Former CMHC chair explains why he's 'a bit of a bear' on housing
Rates for 30-year U.S. mortgages tumbled to the lowest on record as fears of a blow to the economy from the coronavirus sent investors rushing to the safety of Treasuries.
The average rate was 3.29 per cent, down from 3.45 per cent last week and the lowest in 49 years of data-keeping, Freddie Mac said in a statement Thursday. The previous low, in November 2012, was 3.31 per cent.
Plunging borrowing costs have set the stage for a spring housing boom and are giving homeowners a fresh opportunity to refinance into cheaper loans.
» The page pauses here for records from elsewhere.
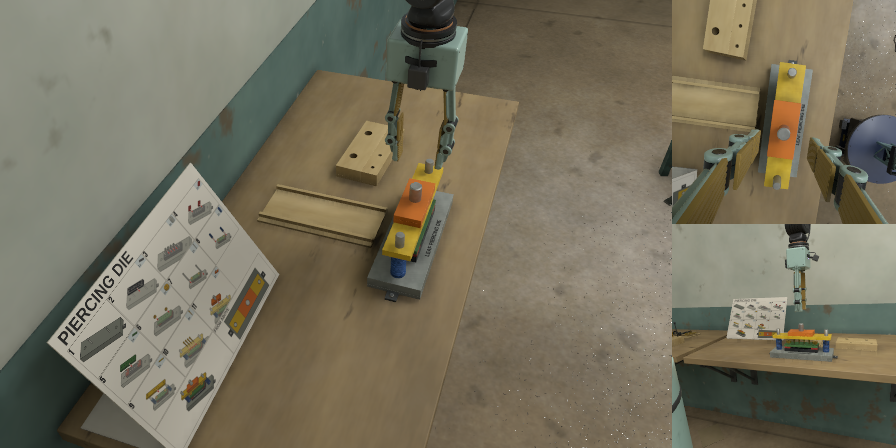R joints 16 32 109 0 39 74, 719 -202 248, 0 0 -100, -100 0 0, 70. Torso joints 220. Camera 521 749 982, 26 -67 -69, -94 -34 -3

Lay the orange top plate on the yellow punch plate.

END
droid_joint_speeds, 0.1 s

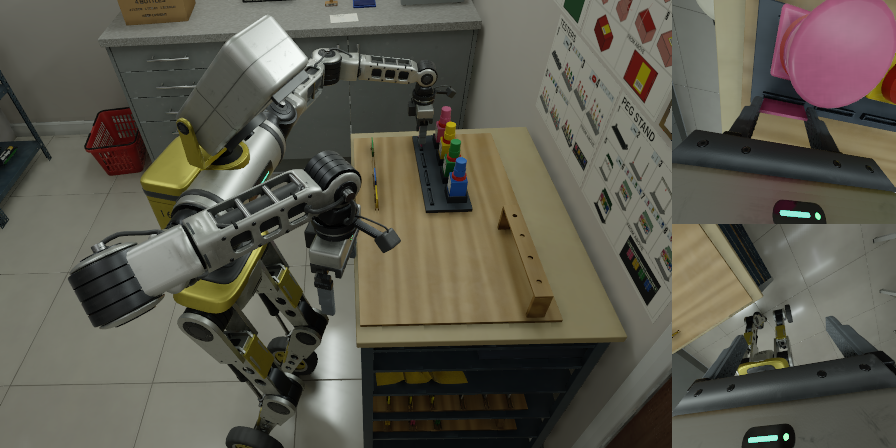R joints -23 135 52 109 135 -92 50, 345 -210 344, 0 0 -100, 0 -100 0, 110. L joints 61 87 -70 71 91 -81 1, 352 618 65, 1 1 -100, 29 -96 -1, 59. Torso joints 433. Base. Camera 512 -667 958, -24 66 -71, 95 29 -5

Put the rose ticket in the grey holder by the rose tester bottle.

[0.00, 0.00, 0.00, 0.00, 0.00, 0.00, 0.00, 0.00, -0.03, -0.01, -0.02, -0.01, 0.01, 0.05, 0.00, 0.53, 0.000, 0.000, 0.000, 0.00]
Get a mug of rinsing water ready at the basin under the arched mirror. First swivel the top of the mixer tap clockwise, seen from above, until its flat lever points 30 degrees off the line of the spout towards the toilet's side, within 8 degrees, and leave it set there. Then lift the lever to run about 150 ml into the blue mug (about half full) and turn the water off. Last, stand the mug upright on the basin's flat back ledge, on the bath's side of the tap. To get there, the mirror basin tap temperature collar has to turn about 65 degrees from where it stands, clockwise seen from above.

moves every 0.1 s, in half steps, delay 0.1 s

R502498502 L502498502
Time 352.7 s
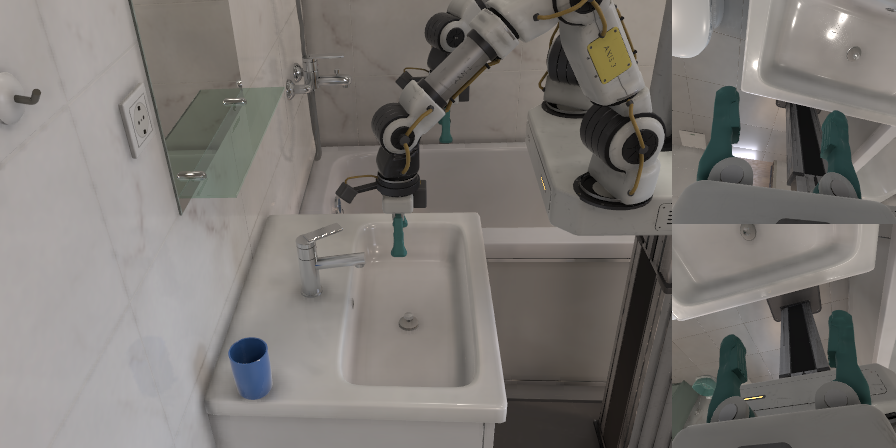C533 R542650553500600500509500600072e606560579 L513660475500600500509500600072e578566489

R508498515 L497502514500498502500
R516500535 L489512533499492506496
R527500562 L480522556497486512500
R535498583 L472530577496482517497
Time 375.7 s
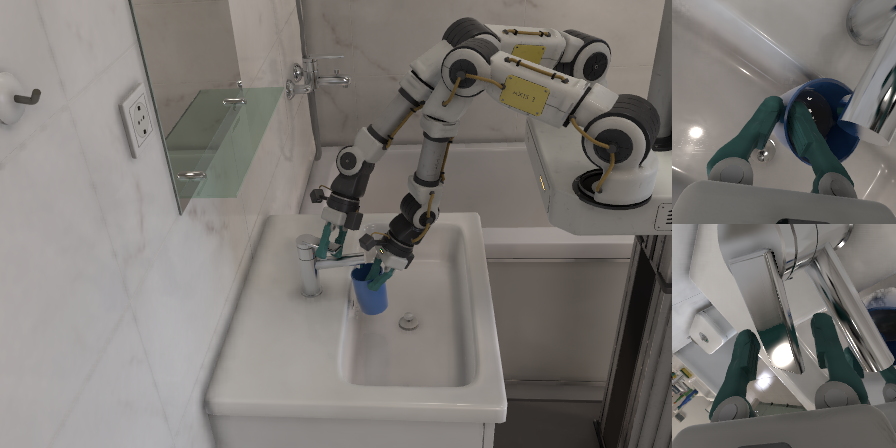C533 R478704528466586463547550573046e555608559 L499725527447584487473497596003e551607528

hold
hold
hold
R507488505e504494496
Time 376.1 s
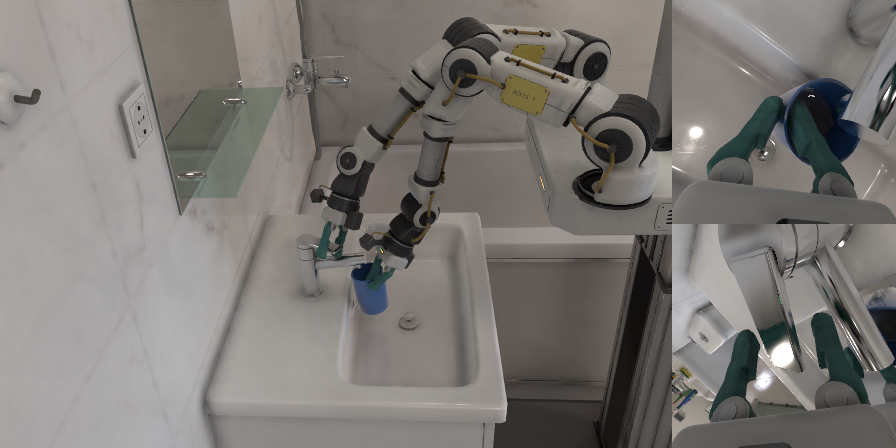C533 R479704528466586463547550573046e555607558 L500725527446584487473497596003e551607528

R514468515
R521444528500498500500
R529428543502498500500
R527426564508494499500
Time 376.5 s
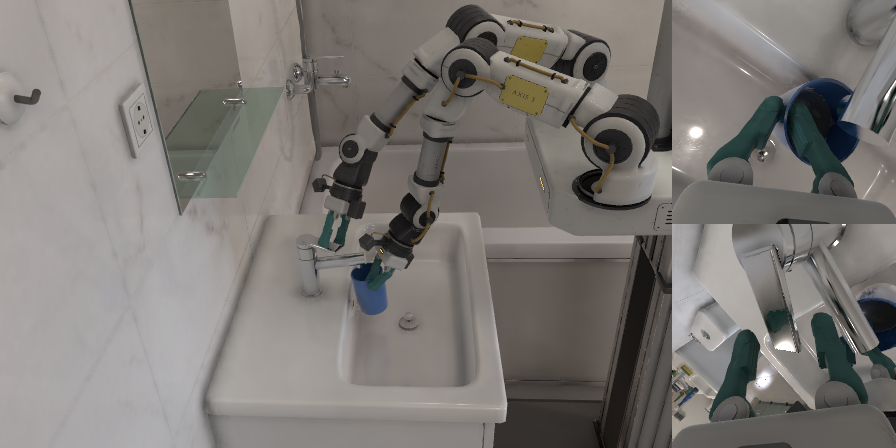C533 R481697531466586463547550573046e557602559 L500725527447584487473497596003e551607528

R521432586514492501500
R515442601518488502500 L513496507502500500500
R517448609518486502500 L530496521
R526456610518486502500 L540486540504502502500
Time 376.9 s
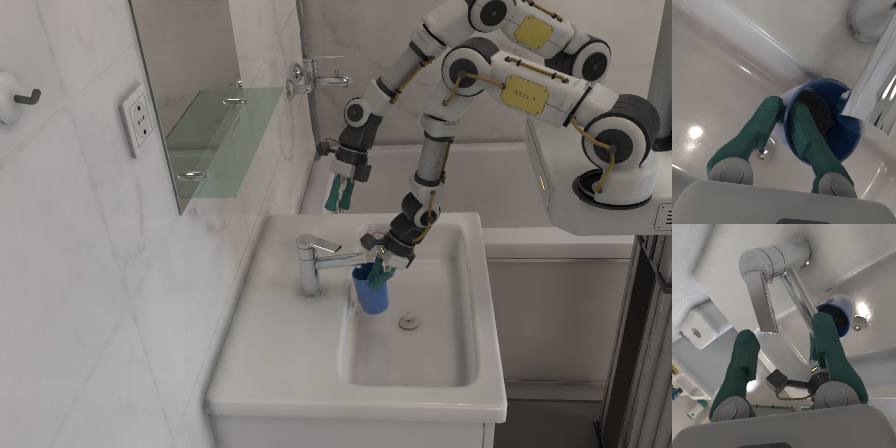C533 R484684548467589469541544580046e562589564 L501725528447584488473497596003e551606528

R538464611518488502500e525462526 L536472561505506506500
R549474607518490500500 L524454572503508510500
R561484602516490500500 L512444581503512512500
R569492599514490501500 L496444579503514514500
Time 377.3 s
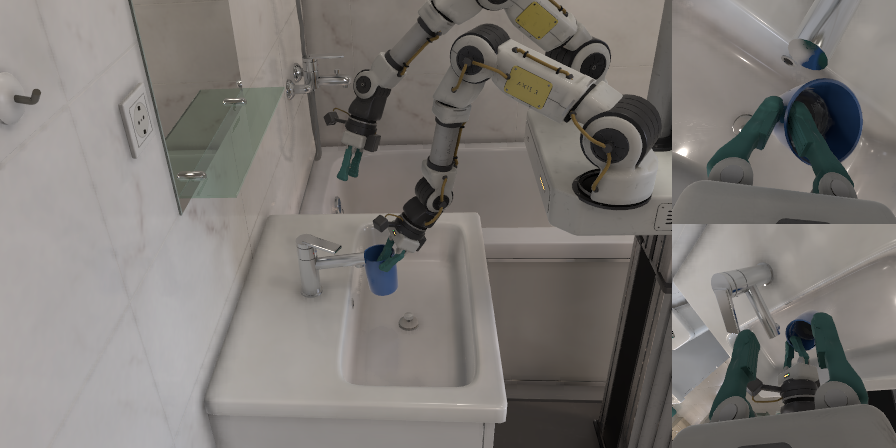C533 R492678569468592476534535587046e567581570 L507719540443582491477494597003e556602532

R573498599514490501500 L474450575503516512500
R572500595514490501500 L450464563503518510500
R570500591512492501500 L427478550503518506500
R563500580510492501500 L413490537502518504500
Lenders are staffing up to meet the demand. Quicken Loans Inc., the nation’s largest mortgage lender, said Monday was the busiest day for mortgage applications in the company’s 35-year history.
The spread of the virus has roiled financial markets, hammering stocks and pushing yields for the Treasuries that guide mortgage costs to the lowest on record. The Federal Reserve on Tuesday slashed its benchmark lending rate by half a percentage point in its first emergency move since 2008.
Mortgage rates will probably fall more and then hit a floor, said Matthew Pointon, U.S. property economist at Capital Economics Ltd.
“I don’t think it’s going to go below three per cent,” he said. “Banks already have a surge in demand -- they don’t want to attract new customers.”
At the current average rate, the monthly payment on a US$300,000, 30-year loan would be US$1,312. That’s down from US$1,504 a year ago, when the rate was 4.41 per cent.